I think this is at the center of it for a lot of people. Look at Lina and TT- Lina actually rejected him once and took deliberate steps to avoid him, but then she caved. She always struck me as very lacking in self-esteem, and I think her anxiety issues led her to crave very clear, spelled-out rules and structure, which was where the appeal of the fake Jew stuff came in. As I think I said in another thread, I suspect that if she hadn't gone down that Jewish path, she could have ended up a traditionalist Catholic or something.

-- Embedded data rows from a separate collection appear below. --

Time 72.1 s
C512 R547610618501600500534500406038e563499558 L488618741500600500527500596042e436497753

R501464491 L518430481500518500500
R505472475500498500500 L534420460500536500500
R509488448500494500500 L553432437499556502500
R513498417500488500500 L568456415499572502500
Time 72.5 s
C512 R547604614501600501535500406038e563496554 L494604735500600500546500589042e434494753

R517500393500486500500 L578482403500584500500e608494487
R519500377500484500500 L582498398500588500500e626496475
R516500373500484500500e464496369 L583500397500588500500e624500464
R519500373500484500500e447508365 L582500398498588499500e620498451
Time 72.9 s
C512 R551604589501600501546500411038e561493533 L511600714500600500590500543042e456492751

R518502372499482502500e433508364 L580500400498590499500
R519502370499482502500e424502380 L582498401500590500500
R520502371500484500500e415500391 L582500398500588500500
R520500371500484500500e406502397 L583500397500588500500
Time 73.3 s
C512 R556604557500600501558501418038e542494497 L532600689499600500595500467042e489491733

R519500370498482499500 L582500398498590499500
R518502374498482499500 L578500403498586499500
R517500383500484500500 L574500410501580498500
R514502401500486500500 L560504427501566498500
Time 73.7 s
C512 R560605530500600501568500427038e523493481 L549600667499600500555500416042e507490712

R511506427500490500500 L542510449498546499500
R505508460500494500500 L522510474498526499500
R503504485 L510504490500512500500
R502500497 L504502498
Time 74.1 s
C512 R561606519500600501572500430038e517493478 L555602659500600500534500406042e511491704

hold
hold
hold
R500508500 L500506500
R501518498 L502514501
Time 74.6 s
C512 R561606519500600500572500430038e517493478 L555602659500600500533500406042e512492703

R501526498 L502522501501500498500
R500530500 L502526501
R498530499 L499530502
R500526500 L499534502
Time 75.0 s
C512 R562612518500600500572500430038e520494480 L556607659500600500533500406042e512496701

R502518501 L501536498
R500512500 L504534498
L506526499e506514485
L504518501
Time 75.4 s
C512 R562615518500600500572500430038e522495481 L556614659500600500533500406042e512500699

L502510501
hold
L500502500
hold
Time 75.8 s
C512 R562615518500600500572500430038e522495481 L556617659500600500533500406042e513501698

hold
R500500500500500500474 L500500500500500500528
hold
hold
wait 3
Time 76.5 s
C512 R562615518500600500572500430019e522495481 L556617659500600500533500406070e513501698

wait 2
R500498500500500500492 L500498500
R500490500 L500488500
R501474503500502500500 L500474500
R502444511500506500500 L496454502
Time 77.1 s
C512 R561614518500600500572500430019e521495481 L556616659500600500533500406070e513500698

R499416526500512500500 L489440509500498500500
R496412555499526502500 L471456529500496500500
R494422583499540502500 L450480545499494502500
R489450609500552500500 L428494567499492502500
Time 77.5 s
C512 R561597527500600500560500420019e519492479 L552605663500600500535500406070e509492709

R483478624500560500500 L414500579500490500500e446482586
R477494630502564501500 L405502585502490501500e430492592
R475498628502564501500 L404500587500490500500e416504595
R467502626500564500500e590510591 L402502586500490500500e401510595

I also think the point about a lot of these women having very low energy is right on, too. Everyone has tried to find things to support a decision that they've already made, and these women aren't any different. They don't want to work all day, every day, or go to school, so they search out belief systems that will justify their decisions to stay home. Look at Anna- Judaism is one religion that really doesn't have any traditional impetus for the wife to stay at home, because frequently, the wives had to support their husbands, who were studying Torah and Talmud. I'm sure that intellectually, she knows this. Heck, odds are there are women right in her community getting out there and working to support their husbands in kollel. So she latches onto this ridiculous stay at home daughter/keeper of the home trope and rants away about how evil working women are. Thinking about it, I can't help but suspect that Anna's actually embarrassed or disappointed that her husband isn't in kollel full-time, and so tries to cover that by saying, "See how lucky I am? I don't have to work, because that's my husband's job!"

It's all about finding the right insecurity, which these groups then twist and use to their advantage.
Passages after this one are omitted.